Post-it® note ##2 and 3 call for more personal information to be made available to GOV.UK Verify (RIP).
At the moment, the system relies on our credit records. When you try to register with GOV.UK Verify (RIP) you have to answer questions based on what Experian knows about you. Experian is a credit referencing agency and it is one of GDS's three "identity providers".
Apparently that's not enough. It doesn't achieve the 90% success rate for 90% of the population that GDS hope for. They need more data. More than "just" your credit record.
More data such as what? Medical data? Education data? Travel data? Energy usage data? Mobile phone data? Insurance policy data?
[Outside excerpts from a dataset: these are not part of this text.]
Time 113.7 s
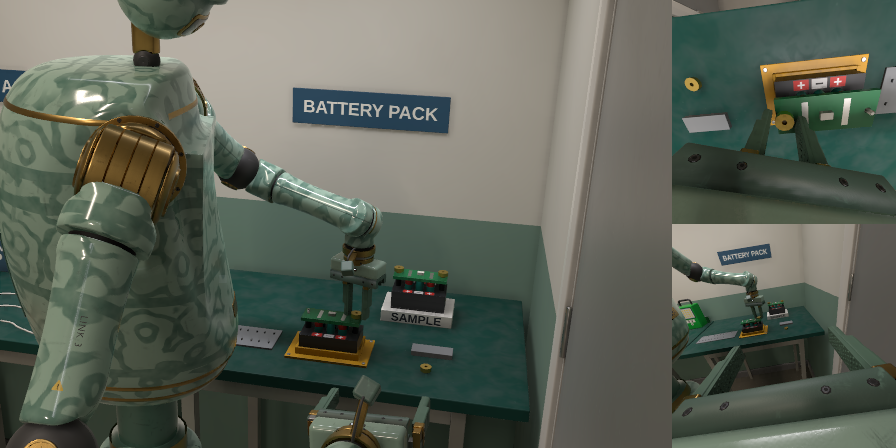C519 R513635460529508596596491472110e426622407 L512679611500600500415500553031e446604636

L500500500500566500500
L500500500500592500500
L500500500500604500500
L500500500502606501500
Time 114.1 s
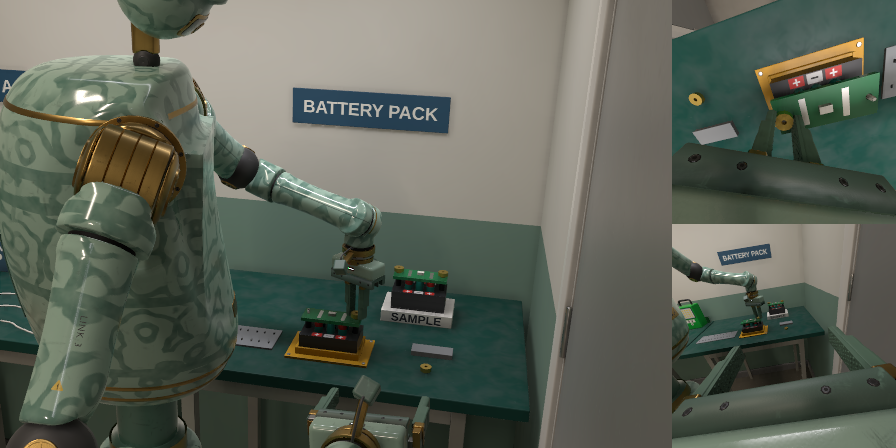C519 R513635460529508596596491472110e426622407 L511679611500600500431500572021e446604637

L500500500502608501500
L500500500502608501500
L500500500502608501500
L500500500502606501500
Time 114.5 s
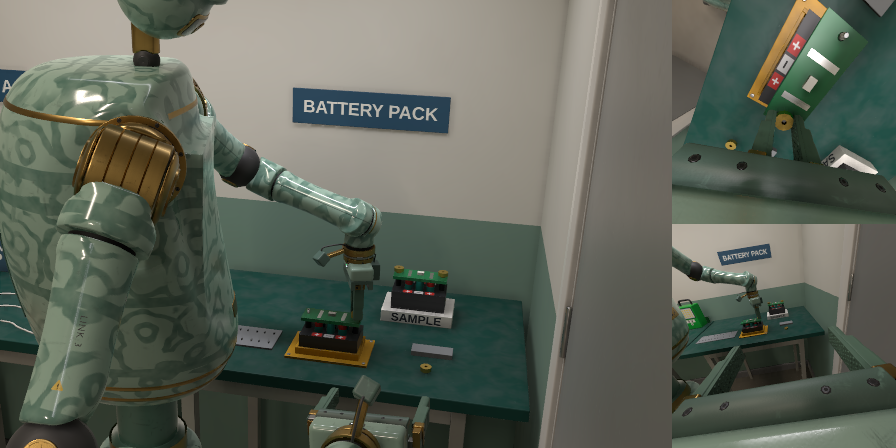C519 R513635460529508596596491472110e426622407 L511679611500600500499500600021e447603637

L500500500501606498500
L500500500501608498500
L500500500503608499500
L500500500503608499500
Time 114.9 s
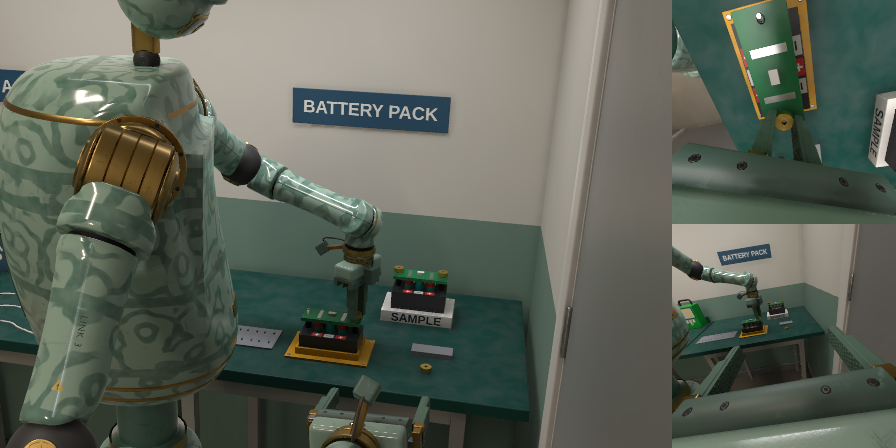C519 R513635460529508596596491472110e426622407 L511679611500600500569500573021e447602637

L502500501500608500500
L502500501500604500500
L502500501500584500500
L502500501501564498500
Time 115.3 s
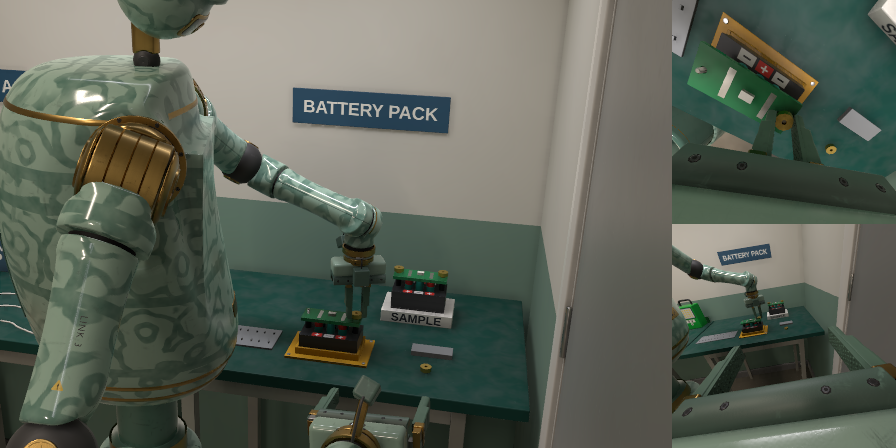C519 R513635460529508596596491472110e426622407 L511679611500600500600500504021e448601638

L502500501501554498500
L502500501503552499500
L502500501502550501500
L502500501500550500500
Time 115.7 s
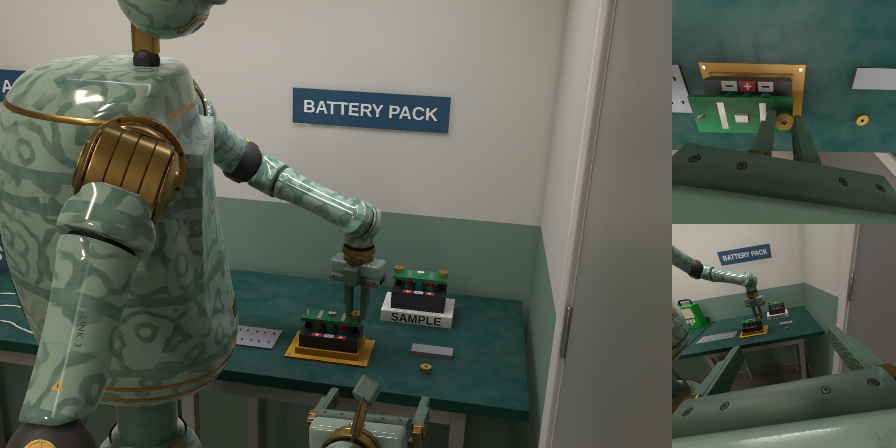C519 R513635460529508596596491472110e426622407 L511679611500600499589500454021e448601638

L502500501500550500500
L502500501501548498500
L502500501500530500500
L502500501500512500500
Will 60 million people give their informed and voluntary consent to share all this personal data of theirs? Who knows? GDS have to convince people that the rewards outweigh the risks. Good luck with that.
GDS have appointed nine "identity providers":
- Including Digidentity. Who? A Dutch company. What data do they bring to the party to help to achieve 90% coverage for GOV.UK Verify (RIP) in the UK?
- And GB Group. Who?
- And Morpho, a French company with a claimed expertise in biometrics. Are GDS going to ask us all to record our fingerprints? That's the interesting sort of topic that an information campaign might tackle.
- And Verizon. Who? A US mobile phone operator. How do they extend the type of information available to register people in the UK?
Post-it® note #4 tackles the problem of people who can't or won't use digital public services. Ms Hughes and Mr Dunn say: "We've recently started looking at how we can help services allow people to complete at least some of their task in the digital channel rather than having to resort to offline methods".
"Recently"?
"Started"?
GDS decided years ago that all public services should be digital by default. Anyone who can't or won't use digital public services is consequently excluded by default.
You can't have that in a liberal democracy. Public services are for everyone.
So, also years ago, on or before 28 July 2011, GDS dreamt up what they called the "assisted digital" programme to help these wretched non-digital members of the public. We have commented on this matter before, please see GDS & assisted digital – the project that keeps on starting. That was on 29 October 2013 and clearly assisted digital still hasn't made any progress. There's only a year left now ...
... and an awful lot to cover in the unmentioned information campaign for GOV.UK Verify (RIP).
You see? Obituaries? It's the bits they leave out.